To expedite replies from the centre, obtain direct lines through the military department.
Krestinsky has replied to you. I repeat in brief. The Ishim remains in Tyumen Gubernia. You can keep Brunovsky. About meat, an order to organise salting centres has been given.
Regarding regional centres, it is necessary to tread warily and think it over carefully, so as to avoid regionalism.
If troop formation in Siberia has been overdone you should check yourself what real measures are being taken to combat this, summoning to the direct line anyone you require.
Smirnov must be taken off diplomatic, frontier and military affairs and returned to peace-time work.
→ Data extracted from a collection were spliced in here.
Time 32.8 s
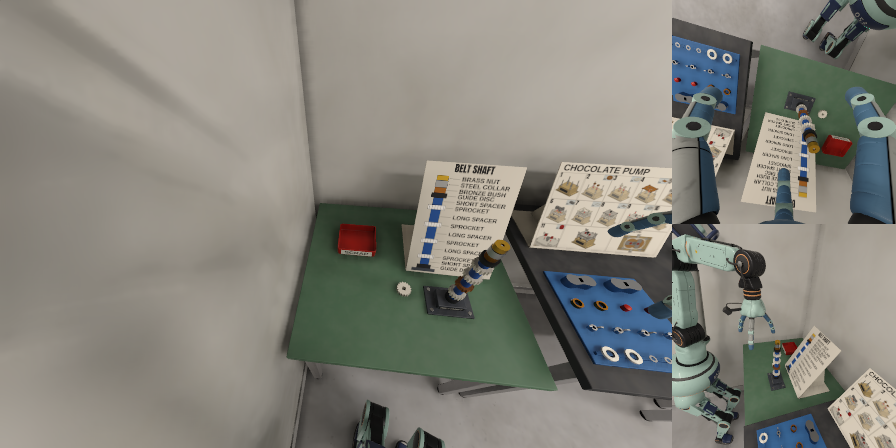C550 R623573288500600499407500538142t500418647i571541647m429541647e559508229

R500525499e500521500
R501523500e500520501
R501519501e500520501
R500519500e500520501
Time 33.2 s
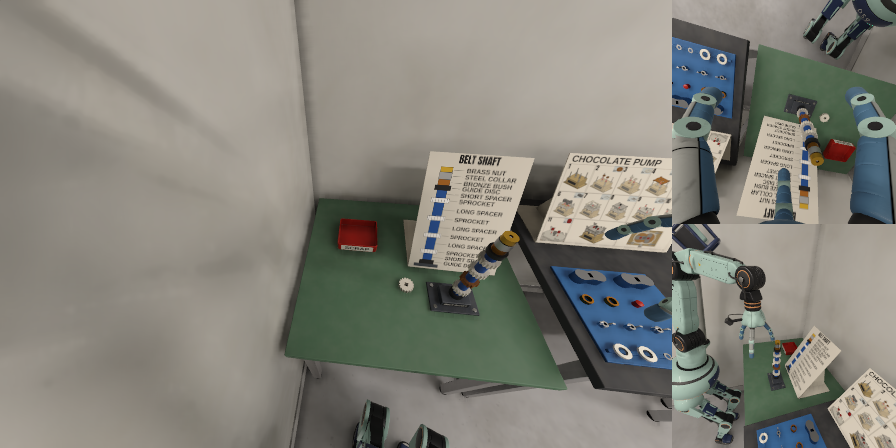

[1] Transmitted by direct line.—Ed.
[2] Written in reply to Trotsky’s telegram from Ekaterinburg dated March 5, 1920, in which he reported a considerable increase in food procurements in districts of the Urals and Siberia, complained that the central departments did not even reply to inquiries from the Siberian and Urals organisations, and asserted that only the establishment of regional centres with wide powers could put the work on a proper footing. On the text of the telegram Lenin wrote his remarks about the decision on Ishim Uyezd and the request that Brunovsky be kept for food work, and also about meat procurement in Siberia: = “1) Remains in Tyumen Gubernia.
“2) No objection to Brunovsky (for the Food Commissariat).
“3) The Food Commissariat has issued an order to organise salting centres.” (Collected Works, Fifth Ed., Vol. 51, p. 413.)